I certainly don't love my exes anymore.  I used to be a Martial Arts fanatic, but no longer.  I still love the opera, but I don't listen to it more than a few times a year.  I still knit, but instead of producing one sweater a month, I've slowed down to a sweater every 1.5 to 2 years...

"The problem you have is that you latch onto something - and then you become completely obsessed with it.  You think about it night and day, you devote time, money, energy into it...and then you run out of steam and eventually cast it aside for the next obsession," said Man Yung.  

I protested.  "But my method is extremely productive.*  I got my black belt within like, three years.  I knew everything there is to know about opera and opera singers and even learned the lyrics to some arias and duets by heart.  I produced ten to twelve sweaters a year.  Even with Tango - I learned how to dance, I found out lots of information about Argentinian culture and history - I even learned Spanish and made loads of Argentinian friends.  Every time I fall in love, I achieve something!"

* About ex-boyfriends - I was just relieved to have a boyfriend!  Doesn't matter that we didn't really like each other and we were completely incompatible, at least I was dating!  How's that for cynicism?

"Love shouldn't be about achievement.  You are like Don Juan and his conquests - you conquer something that takes your fancy, put a notch in your bedpost (or a mark in your notebook), and then move onto the next one.  You leave a trail of broken hearts behind you.  The sad neglected karate uniform at the bottom of your closet.

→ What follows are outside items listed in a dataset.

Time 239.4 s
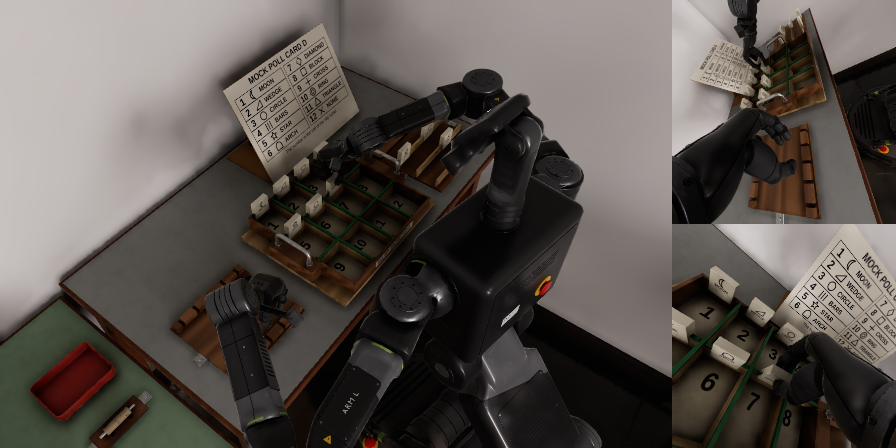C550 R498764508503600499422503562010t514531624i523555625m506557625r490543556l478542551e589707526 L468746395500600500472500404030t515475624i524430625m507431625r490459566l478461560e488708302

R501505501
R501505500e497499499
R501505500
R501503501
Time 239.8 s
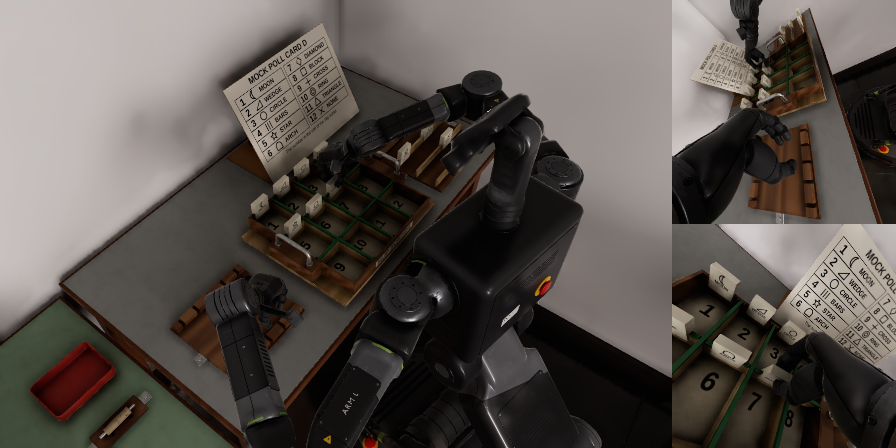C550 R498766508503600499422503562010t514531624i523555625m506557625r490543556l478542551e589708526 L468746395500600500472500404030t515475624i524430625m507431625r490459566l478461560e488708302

Opera CDs and librettos that have not been enjoyed in years.  A half-finished knitting project languishing on its needles.  Sooner or later, you may even stop loving Tango (and/or me).  Are we going to have to donate your mountain of Tango shoes (and your poor husband) to Goodwill?"

Man Yung has been nagging me for years about this one.  He believes that I shouldn't take a journey just to get at the big shiny goal at the end of it. 

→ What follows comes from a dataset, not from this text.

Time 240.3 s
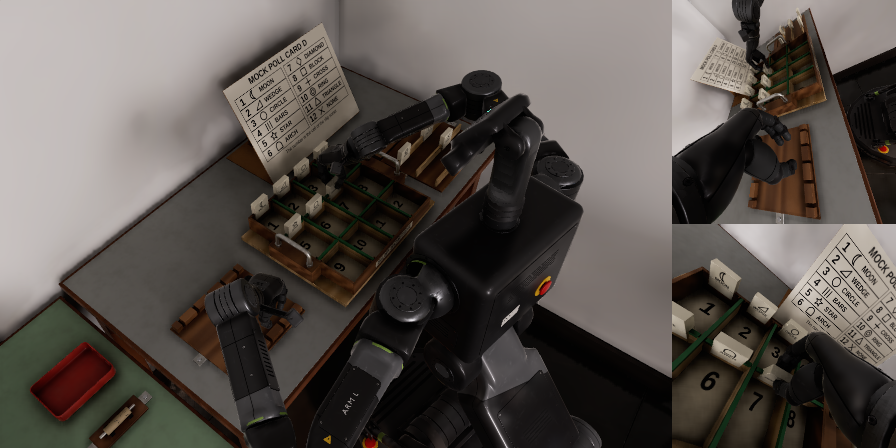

"What you have to love and enjoy is the process, and not do something just for the reward.  You have to reach a state where you don't care if you will win, you don't care if you will lose, you don't care what people think.  That's how you find enduring love in what you do.  And that's how you gain real expertise in something - it becomes part of you, and you don't have to prove it to anyone."

Thanks Man Yung for that fascinating piece of philosophy - but I'll stick to my flings.  What's wrong with chasing after bright shiny new things?  Everybody does it.  I love me some carrots on a stick - if something isn't being dangled in front of me, I won't be moving forward at all but sitting on my couch, eating chips and watching Seinfeld re-runs!